Senator Jeff Merkley, D-Cuckooland—Part 1

In an op-ed in today’s New York Times, Oregon senator Jeff Merkley urges his fellow Senate Democrats to filibuster the Supreme Court nomination of Judge Neil Gorsuch and (as the title of his print piece puts it) “make the Republicans go nuclear.”

I hope very much that Democrats follow Merkley’s foolish advice, for a filibuster of the Gorsuch nomination is the best possible set-up for Senate Republicans to abolish the filibuster. Abolition of the filibuster would pave an easy confirmation path for President Trump’s next nominees to the Supreme Court. And the prospect of that easy path would in turn encourage the White House to make bolder picks than it might otherwise do.

Let’s march through Merkley’s argument:

1. Merkley’s major claim is that “Senate Republicans are in the midst of pulling off one of the great political heists in American history: the theft of a seat on the United States Supreme Court.” Merkley repeats the “theft” charge two more times and uses “crime” three times and “steal” twice.

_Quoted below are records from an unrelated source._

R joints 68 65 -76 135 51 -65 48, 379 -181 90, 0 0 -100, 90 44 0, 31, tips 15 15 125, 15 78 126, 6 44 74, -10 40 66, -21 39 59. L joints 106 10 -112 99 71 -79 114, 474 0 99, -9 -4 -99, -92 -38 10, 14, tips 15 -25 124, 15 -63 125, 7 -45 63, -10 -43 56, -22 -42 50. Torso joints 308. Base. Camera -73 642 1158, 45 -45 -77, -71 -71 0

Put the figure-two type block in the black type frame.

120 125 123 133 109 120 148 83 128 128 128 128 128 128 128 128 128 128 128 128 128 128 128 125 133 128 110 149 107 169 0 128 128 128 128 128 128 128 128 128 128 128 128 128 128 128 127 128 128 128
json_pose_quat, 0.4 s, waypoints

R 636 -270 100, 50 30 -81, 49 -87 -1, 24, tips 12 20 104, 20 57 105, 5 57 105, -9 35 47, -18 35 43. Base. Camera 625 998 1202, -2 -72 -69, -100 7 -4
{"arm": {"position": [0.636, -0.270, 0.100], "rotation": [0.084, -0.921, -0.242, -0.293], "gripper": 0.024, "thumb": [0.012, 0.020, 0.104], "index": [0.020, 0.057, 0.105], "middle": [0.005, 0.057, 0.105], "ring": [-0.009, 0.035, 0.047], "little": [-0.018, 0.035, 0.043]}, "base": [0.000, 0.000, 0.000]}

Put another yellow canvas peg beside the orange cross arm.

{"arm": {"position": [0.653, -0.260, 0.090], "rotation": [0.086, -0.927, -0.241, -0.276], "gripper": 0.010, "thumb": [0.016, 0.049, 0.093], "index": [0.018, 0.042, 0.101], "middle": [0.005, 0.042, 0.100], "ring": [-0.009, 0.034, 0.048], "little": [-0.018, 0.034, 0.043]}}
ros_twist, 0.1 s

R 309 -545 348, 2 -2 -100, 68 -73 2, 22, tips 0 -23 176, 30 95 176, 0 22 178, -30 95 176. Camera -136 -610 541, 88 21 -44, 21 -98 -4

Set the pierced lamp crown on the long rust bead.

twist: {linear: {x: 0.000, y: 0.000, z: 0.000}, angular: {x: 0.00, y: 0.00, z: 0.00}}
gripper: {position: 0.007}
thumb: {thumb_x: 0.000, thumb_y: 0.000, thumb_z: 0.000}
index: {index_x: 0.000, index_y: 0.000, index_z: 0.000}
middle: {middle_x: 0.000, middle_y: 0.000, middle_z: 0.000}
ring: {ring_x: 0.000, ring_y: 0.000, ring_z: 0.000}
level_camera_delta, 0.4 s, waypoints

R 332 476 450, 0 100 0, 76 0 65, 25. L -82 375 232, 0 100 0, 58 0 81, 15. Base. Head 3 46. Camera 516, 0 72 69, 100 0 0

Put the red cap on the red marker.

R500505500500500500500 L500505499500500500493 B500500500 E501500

Merkley’s incendiary rhetoric is as irresponsible as it is idiotic. This Wall Street Journal house editorial yesterday, “The Myth of the Stolen Supreme Court Seat,” nicely answers Merkley. But let me highlight a few points.

a. When President Obama’s nomination of Merrick Garland was pending, Merkley claimed that “the Constitution requires” Senate Republicans “to hold hearings and a vote on his nomination.” It appears from his screed (“crime against our Constitution”) that he continues to hold that position.

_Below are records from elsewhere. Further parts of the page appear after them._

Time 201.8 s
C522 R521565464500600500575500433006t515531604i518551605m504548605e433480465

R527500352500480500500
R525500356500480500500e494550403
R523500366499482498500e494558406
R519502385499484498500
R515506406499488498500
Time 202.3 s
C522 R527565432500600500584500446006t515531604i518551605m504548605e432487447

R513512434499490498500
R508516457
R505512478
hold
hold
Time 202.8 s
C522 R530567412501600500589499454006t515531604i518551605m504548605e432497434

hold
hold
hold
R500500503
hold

Merkley’s constitutional claim is (to borrow from law professor Erwin Chemerinsky’s vocabulary) “silly” and “obviously fatuous.”

The Appointments Clause (Article II, section 2) restricts the president’s power to appoint executive-branch and judicial-branch officers by conditioning any such appointment on prior receipt of the Senate’s “Advice and Consent” on a nomination. It says nothing about how the Senate should go about exercising its power to advise and consent-or-withhold-consent, and it thus leaves the Senate entirely free to exercise that power however it sees fit. (Indeed, the Framers rejected the alternative of requiring the Senate to vote down a nomination in order to block it.) It also doesn’t require Senate hearings on anything. (It’s entirely through the operation of the Senate’s plenary rulemaking power that the Senate has committees at all and empowers those committees to hold hearings.)

The Appointments Clause applies to Supreme Court nominations in exactly the same way that it applies to other presidential nominations. Senate practice has routinely defeated nominations by inaction. So anyone who contends that the Constitution somehow required “hearings and a vote on [the Garland] nomination” has zero basis in text and is arguing against longstanding practice. That practice of defeating nominees by inaction includes what Democrats did to lots of President George W. Bush’s judicial nominees in 2007 and 2008, after they regained control of the Senate.

b. Even if Merkley tried to retreat to a more modest claim that Republicans acted contrary to accepted norms, that claim would fail. The non-existence of any such norm is shown by Joe Biden’s carefully prepared Senate floor statement way back in 1992 when he charted exactly the course that Senate Republicans followed and by Chuck Schumer’s similar threat in mid-2007, well in advance of the election year. (The fact that no vacancy arose in either instance is irrelevant to the proposition that the statements show that no such norm existed.)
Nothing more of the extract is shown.